Plants & People

Machine learning can help clear herbarium backlogs & potentially discover new species

Computers can combat the slow pace and shortage of expertise that plagues specimen identification and species discovery.

Cataloguing plant diversity and describing new species is a critical and ongoing task that is hampered by a dearth of expertise and an inherently slow process. Even under ideal conditions, collecting a specimen in the wild, describing it as a new species, and publishing that description can take one to two years. More often, it can take decades. Herbaria worldwide are home to a backlog of as many as a million unidentified specimens, and are thought to already contain the majority of undescribed plant species. Computer algorithms taking advantage of machine learning, trained on high quality annotated datasets, could be a key part of the solution.

In a new article published in Applications in Plant Sciences’ Machine Learning in Plant Biology special issue, lead author Damon P. Little and colleagues sought ways to harness this potential.
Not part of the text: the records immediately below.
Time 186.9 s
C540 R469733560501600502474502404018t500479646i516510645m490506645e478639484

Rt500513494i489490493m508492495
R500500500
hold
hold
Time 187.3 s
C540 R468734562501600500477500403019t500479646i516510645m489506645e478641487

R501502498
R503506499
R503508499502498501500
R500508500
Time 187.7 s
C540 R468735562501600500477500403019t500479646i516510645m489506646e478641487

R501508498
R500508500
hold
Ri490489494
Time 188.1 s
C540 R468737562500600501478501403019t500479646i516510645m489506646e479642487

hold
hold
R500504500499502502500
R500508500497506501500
The authors hosted a competition on the Kaggle data science platform to develop an automatic species identification algorithm using machine learning. The group put forward a data set for training that included over 46,000 imaged herbarium specimens representing 683 species of the family Melastomataceae. As is typical for herbarium collections, some of these species were represented by many specimens, and others by relatively few.
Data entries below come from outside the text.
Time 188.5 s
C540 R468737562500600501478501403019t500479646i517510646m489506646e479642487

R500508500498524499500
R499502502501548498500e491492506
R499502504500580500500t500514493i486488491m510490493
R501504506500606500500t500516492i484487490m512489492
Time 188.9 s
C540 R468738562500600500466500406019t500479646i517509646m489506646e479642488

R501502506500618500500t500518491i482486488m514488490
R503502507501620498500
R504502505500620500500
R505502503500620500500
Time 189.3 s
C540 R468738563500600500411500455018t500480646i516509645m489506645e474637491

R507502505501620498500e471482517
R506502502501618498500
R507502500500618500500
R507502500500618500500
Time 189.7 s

Workflow diagram of the Herbarium 2019 Challenge. Source: Little et al. 2020.

The competition ran for several months and produced 254 models created by 22 different teams. The four top entries were able to identify species with better than 88% accuracy. The winning teams were from a private company and a public university in China, a team from Facebook AI Research, and, amazingly, one individual, a veterinarian by training, who “joined the competition during his vacation and designed the models on his phone.”

Though the results of the competition were better than expected, only the first step of the problem has been addressed. At present, the algorithms can only assign specimens to the most likely taxon of those it has been trained on; they can’t designate specimens as unknown or new. “The algorithms are not trained ‘to know what they don’t know’, they are trained and constructed to give output based on the training data,” says Barbara Ambrose, a co-author and Associate Curator in Plant Genomics at the New York Botanical Garden. The next step is to formulate an algorithm that can designate a specimen as a probable new species. The authors are currently applying for funding to tackle this challenge.

Ambrose and Little are working to develop a tool that any herbarium can use to work through their unidentified specimens. “The idea is to submit a photo of your specimen and the algorithm will give its top five outputs. We think this will help to clear up backlogs of specimens and can reduce the bottleneck of getting a specimen to an expert in the group. There are many herbaria that are small and may lack taxonomic expertise so this would help them to curate their collections,” says Ambrose. “This is not far off, as Dr. Little has developed a prototype of this that we are calling iCurate. We will need more funding and time to make iCurate more robust in order to benefit herbaria world wide. But hopefully this is not too far off in the future.”

In this vein, Ambrose and Little have recently hosted a second Kaggle competition that vastly expands on the taxonomic scope of the first. “We had 153 teams competing in this competition with a dataset of over 1 million specimens representing more than 32,000 vascular plant species. With the algorithms developed during this competition we are ready to further develop iCurate and tackle the automation of new species recognition.”